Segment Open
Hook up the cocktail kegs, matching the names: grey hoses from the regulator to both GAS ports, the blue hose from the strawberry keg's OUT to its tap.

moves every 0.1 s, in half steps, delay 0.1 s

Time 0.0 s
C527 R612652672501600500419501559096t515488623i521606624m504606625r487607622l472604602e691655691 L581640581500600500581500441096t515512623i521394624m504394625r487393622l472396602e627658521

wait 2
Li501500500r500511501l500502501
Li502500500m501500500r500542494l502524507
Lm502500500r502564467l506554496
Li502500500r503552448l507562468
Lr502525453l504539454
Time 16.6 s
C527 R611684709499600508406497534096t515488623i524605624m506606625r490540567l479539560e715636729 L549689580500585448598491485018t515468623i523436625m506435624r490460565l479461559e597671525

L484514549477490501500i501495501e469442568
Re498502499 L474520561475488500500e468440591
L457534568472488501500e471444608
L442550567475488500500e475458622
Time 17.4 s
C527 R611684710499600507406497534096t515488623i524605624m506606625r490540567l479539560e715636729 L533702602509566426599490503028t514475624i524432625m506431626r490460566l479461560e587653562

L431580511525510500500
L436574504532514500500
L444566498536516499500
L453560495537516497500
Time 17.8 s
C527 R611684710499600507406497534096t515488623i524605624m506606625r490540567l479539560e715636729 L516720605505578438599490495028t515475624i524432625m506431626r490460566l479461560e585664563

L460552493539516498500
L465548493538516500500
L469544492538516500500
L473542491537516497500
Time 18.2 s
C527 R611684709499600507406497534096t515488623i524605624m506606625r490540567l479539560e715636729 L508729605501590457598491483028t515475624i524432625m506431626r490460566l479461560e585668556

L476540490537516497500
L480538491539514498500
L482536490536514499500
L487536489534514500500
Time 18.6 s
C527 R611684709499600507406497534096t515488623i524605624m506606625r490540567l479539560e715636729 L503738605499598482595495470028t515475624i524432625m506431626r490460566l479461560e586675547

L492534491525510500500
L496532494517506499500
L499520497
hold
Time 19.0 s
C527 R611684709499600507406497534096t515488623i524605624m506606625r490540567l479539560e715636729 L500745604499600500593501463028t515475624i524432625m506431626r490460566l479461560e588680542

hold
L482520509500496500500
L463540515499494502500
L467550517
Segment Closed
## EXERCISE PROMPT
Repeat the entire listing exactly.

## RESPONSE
Hook up the cocktail kegs, matching the names: grey hoses from the regulator to both GAS ports, the blue hose from the strawberry keg's OUT to its tap.

moves every 0.1 s, in half steps, delay 0.1 s

Time 0.0 s
C527 R612652672501600500419501559096t515488623i521606624m504606625r487607622l472604602e691655691 L581640581500600500581500441096t515512623i521394624m504394625r487393622l472396602e627658521

wait 2
Li501500500r500511501l500502501
Li502500500m501500500r500542494l502524507
Lm502500500r502564467l506554496
Li502500500r503552448l507562468
Lr502525453l504539454
Time 16.6 s
C527 R611684709499600508406497534096t515488623i524605624m506606625r490540567l479539560e715636729 L549689580500585448598491485018t515468623i523436625m506435624r490460565l479461559e597671525

L484514549477490501500i501495501e469442568
Re498502499 L474520561475488500500e468440591
L457534568472488501500e471444608
L442550567475488500500e475458622
Time 17.4 s
C527 R611684710499600507406497534096t515488623i524605624m506606625r490540567l479539560e715636729 L533702602509566426599490503028t514475624i524432625m506431626r490460566l479461560e587653562

L431580511525510500500
L436574504532514500500
L444566498536516499500
L453560495537516497500
Time 17.8 s
C527 R611684710499600507406497534096t515488623i524605624m506606625r490540567l479539560e715636729 L516720605505578438599490495028t515475624i524432625m506431626r490460566l479461560e585664563

L460552493539516498500
L465548493538516500500
L469544492538516500500
L473542491537516497500
Time 18.2 s
C527 R611684709499600507406497534096t515488623i524605624m506606625r490540567l479539560e715636729 L508729605501590457598491483028t515475624i524432625m506431626r490460566l479461560e585668556

L476540490537516497500
L480538491539514498500
L482536490536514499500
L487536489534514500500
Time 18.6 s
C527 R611684709499600507406497534096t515488623i524605624m506606625r490540567l479539560e715636729 L503738605499598482595495470028t515475624i524432625m506431626r490460566l479461560e586675547

L492534491525510500500
L496532494517506499500
L499520497
hold
Time 19.0 s
C527 R611684709499600507406497534096t515488623i524605624m506606625r490540567l479539560e715636729 L500745604499600500593501463028t515475624i524432625m506431626r490460566l479461560e588680542

hold
L482520509500496500500
L463540515499494502500
L467550517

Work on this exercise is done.